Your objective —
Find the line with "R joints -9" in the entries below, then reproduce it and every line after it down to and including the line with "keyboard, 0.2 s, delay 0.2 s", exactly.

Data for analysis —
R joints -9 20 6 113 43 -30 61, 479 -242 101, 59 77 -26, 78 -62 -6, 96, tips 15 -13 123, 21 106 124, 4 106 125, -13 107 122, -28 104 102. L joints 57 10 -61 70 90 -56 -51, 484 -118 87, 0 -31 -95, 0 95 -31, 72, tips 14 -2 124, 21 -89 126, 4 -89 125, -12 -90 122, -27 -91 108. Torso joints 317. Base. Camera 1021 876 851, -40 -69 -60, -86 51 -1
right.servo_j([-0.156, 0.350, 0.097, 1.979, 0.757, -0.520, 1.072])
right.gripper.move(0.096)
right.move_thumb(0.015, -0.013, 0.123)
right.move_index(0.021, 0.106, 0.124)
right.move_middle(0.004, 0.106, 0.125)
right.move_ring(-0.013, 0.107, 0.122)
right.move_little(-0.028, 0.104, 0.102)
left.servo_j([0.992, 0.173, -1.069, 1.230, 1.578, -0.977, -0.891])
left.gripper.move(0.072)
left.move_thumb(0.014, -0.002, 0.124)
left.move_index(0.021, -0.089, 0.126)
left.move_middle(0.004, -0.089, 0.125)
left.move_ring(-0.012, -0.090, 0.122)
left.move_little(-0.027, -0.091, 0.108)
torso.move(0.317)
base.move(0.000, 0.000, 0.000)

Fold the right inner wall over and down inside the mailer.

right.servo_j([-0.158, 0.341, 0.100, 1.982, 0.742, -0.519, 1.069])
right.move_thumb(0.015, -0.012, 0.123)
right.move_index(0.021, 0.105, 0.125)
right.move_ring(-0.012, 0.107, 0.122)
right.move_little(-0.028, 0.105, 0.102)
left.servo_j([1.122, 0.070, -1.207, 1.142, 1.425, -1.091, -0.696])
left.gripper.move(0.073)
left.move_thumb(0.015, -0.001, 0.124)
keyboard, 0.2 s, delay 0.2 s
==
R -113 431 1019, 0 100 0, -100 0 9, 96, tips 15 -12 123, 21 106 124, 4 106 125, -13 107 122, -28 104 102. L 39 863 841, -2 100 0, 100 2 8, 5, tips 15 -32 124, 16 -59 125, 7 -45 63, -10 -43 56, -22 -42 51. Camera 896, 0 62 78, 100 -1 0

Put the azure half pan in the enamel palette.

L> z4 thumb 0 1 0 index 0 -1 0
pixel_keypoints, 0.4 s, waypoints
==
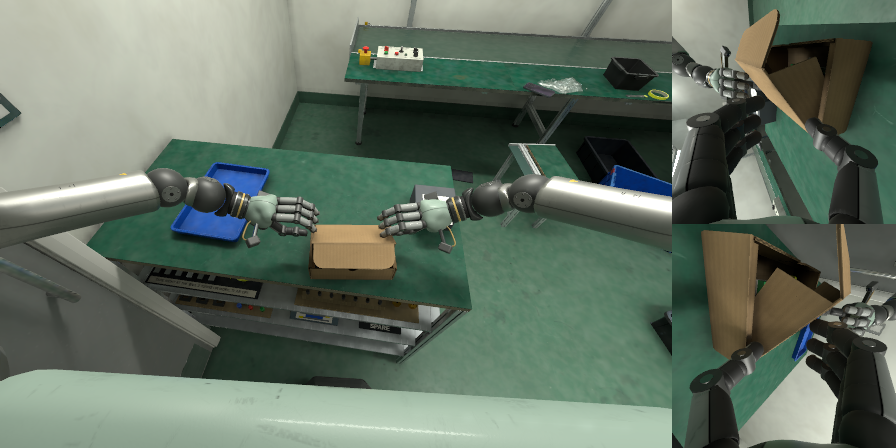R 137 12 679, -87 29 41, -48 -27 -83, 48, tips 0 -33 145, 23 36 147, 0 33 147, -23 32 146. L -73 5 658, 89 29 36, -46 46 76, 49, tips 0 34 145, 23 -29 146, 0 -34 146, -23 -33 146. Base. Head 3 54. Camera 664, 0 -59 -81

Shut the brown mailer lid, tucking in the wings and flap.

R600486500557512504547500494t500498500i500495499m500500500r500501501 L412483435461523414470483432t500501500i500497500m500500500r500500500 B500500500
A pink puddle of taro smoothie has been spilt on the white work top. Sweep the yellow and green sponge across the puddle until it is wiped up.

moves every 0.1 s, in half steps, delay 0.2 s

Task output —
R joints -9 20 6 113 43 -30 61, 479 -242 101, 59 77 -26, 78 -62 -6, 96, tips 15 -13 123, 21 106 124, 4 106 125, -13 107 122, -28 104 102. L joints 57 10 -61 70 90 -56 -51, 484 -118 87, 0 -31 -95, 0 95 -31, 72, tips 14 -2 124, 21 -89 126, 4 -89 125, -12 -90 122, -27 -91 108. Torso joints 317. Base. Camera 1021 876 851, -40 -69 -60, -86 51 -1
right.servo_j([-0.156, 0.350, 0.097, 1.979, 0.757, -0.520, 1.072])
right.gripper.move(0.096)
right.move_thumb(0.015, -0.013, 0.123)
right.move_index(0.021, 0.106, 0.124)
right.move_middle(0.004, 0.106, 0.125)
right.move_ring(-0.013, 0.107, 0.122)
right.move_little(-0.028, 0.104, 0.102)
left.servo_j([0.992, 0.173, -1.069, 1.230, 1.578, -0.977, -0.891])
left.gripper.move(0.072)
left.move_thumb(0.014, -0.002, 0.124)
left.move_index(0.021, -0.089, 0.126)
left.move_middle(0.004, -0.089, 0.125)
left.move_ring(-0.012, -0.090, 0.122)
left.move_little(-0.027, -0.091, 0.108)
torso.move(0.317)
base.move(0.000, 0.000, 0.000)

Fold the right inner wall over and down inside the mailer.

right.servo_j([-0.158, 0.341, 0.100, 1.982, 0.742, -0.519, 1.069])
right.move_thumb(0.015, -0.012, 0.123)
right.move_index(0.021, 0.105, 0.125)
right.move_ring(-0.012, 0.107, 0.122)
right.move_little(-0.028, 0.105, 0.102)
left.servo_j([1.122, 0.070, -1.207, 1.142, 1.425, -1.091, -0.696])
left.gripper.move(0.073)
left.move_thumb(0.015, -0.001, 0.124)
keyboard, 0.2 s, delay 0.2 s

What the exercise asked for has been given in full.